🤖 AI Summary
This work challenges the prevailing assumption in few-shot reranking that reranking invariably improves performance, highlighting instead that its substantial computational overhead can lead to net negative gains. The study is the first to demonstrate that reranking is not universally beneficial and introduces a training-free gating mechanism that leverages the input uncertainty estimated by large language models as a gating signal to dynamically decide whether to apply reranking. By decoupling uncertainty estimation from the retrieval-and-selection pipeline, the proposed approach achieves both generality and efficiency. Extensive experiments across eight large language models, seven natural language understanding datasets, and nine machine translation domain combinations show that the method reduces computational costs by 15%–80% compared to baselines while achieving up to a 2% performance improvement.
📝 Abstract
Few-shot selection typically assumes that reranking retrieved examples always improves performance.
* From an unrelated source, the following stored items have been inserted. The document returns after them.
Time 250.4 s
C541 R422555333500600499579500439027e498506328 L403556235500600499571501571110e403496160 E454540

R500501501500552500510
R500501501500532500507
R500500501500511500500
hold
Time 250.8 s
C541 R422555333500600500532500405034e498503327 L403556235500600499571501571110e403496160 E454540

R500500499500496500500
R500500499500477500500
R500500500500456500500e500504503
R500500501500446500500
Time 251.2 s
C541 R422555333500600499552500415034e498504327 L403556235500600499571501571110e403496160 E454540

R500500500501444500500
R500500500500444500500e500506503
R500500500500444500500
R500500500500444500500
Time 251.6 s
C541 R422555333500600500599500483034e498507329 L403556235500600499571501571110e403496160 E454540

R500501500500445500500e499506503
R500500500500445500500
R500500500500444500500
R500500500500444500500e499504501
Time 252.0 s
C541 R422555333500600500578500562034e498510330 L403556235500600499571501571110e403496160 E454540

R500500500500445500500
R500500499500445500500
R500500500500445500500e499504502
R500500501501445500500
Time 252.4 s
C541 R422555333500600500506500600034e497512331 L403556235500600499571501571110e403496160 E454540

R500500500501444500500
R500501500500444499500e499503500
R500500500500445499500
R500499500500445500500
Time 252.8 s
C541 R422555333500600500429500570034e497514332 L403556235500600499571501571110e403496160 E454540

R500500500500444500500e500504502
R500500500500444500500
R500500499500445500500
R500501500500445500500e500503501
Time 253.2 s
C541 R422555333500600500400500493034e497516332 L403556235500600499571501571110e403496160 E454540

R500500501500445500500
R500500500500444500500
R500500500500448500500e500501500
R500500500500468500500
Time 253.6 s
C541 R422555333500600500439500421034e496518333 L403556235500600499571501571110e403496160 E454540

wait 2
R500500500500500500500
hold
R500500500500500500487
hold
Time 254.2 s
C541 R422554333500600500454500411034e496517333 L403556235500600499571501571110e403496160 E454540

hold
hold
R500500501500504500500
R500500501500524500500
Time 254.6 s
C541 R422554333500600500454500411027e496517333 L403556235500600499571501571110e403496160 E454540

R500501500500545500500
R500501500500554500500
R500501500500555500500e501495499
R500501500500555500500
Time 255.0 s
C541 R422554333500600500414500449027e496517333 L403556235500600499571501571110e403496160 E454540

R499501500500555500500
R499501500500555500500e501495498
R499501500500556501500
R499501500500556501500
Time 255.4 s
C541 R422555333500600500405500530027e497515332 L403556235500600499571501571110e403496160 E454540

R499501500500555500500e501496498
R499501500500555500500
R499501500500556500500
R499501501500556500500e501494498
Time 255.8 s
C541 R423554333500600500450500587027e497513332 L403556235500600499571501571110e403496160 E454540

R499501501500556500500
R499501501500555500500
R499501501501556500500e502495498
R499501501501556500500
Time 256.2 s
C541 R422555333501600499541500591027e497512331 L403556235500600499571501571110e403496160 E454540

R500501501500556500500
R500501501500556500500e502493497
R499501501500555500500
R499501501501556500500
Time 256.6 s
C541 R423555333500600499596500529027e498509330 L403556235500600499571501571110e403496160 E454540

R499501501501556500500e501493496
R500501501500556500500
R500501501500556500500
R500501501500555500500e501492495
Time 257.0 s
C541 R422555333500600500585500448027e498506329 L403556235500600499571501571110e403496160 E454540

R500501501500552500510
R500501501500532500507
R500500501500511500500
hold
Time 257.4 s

We challenge this view by identifying that the expensive reranking step can in fact degrade performance. Instead, we propose \emph{Training-Free Gated Reranking}, which decides whether to rerank the few-shot examples based on the model's uncertainty. Extensive experiments across 8 LLMs, covering 7 NLU datasets and 9 MT domain-language combinations, demonstrate that our approach reduces computational costs by 15\%-80\% while improving average performance by up to 2\%. These findings indicate that higher computational cost does not guarantee better performance, and that reranking is most beneficial when targeted at high-uncertainty instances.